Fig. 4 Trends for CSE scores by gender and ethnicity. WF: White Females, WM: White Males, AM: Asian Males, AF: Asian Females, BF: Black Females, HM: Hispanic Males, HF: Hispanic Females and BM: Black Males.

Limitations

The authors in this study are aware of the limitations of this study. First, we only study a sample of participants in one Hispanic-serving university, which might not be representative to the whole population of such institutions. Future studies replicating the research study with more samples in lower-division chemistry courses from multiple Hispanic-serving institutions would help validate the interactions between gender and ethnicity for chemistry self-efficacy and increase the generalizability of the findings in similar institutions. Second, this study did explore the interplays between student performance in chemistry assessments and chemistry self-efficacy beliefs. Implementing multiple measures before and after important assessments in chemistry courses could help researchers understand the direction of causality between chemistry self-efficacy and performance. Another limitation of the study is that the authors did not investigate how different student groups function with the chemistry self-efficacy scale used in the study due to the relatively small sample size of the study, future researchers could consider statistical techniques such as measurement invariance or differential item functioning to determine whether different subgroups respond differently to the scale items.

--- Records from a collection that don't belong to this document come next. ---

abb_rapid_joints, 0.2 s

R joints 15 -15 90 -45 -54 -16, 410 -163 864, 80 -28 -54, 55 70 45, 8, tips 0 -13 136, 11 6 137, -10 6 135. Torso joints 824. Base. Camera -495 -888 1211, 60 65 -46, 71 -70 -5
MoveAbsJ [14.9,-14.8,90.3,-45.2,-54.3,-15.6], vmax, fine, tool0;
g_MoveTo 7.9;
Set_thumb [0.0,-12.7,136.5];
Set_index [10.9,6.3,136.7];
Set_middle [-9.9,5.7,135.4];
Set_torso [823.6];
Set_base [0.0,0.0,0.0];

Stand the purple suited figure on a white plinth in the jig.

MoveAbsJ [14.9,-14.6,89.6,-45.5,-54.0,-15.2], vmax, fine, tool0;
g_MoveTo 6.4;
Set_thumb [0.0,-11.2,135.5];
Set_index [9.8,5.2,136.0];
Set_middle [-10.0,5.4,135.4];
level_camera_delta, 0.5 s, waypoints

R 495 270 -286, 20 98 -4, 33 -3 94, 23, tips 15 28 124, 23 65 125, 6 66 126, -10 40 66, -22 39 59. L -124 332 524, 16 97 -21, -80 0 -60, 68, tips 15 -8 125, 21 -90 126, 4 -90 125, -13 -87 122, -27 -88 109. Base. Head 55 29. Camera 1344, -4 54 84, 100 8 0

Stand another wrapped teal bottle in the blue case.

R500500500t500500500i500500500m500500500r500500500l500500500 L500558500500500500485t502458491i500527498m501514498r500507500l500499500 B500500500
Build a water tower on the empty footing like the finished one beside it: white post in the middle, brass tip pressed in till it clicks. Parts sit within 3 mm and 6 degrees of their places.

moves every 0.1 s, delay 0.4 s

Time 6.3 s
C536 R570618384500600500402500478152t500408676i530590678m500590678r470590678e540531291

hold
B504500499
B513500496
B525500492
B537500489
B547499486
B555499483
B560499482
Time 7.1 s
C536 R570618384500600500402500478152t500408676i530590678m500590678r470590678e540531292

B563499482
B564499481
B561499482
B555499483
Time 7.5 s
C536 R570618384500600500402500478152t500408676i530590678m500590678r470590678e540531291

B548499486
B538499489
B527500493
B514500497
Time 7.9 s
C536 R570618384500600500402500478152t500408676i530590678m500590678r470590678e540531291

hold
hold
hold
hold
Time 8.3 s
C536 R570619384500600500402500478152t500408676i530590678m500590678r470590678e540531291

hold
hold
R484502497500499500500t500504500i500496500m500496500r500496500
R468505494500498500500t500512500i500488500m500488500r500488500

Implication for teaching in lower-division chemistry

Where are we going with the findings in this study?

In addition to studying the chemistry self-efficacy trends in lower-division courses between student groups across time, we also focus on investigating the specific areas of chemistry self-efficacy that gaps still remain between student groups after a semester of instruction. Our study uncovers that students who completed introductory chemistry course still need to improve their chemistry self-efficacy in interpreting chemical equations as compared to those who completed general chemistry courses. In particular, for URM students in lower-division chemistry courses, improving areas of chemistry self-efficacy in how to interpret chemical equations and choose an appropriate formula to solve a chemistry problem are still needed. We review literature in these areas that need to be addressed and leverage different theoretical perspectives to discuss potential instructional strategies for closing these gaps between these student groups in chemistry courses.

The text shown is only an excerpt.